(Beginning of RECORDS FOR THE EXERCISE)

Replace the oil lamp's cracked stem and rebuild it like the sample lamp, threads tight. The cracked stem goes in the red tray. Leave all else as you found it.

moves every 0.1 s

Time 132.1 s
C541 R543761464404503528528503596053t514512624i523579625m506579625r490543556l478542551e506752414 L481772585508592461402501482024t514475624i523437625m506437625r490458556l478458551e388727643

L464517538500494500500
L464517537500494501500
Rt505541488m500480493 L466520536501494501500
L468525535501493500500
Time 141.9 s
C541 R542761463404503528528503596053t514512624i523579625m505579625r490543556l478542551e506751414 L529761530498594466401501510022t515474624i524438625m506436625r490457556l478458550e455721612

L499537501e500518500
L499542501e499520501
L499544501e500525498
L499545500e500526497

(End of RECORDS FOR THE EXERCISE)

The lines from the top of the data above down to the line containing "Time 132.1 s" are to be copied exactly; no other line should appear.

Replace the oil lamp's cracked stem and rebuild it like the sample lamp, threads tight. The cracked stem goes in the red tray. Leave all else as you found it.

moves every 0.1 s

Time 132.1 s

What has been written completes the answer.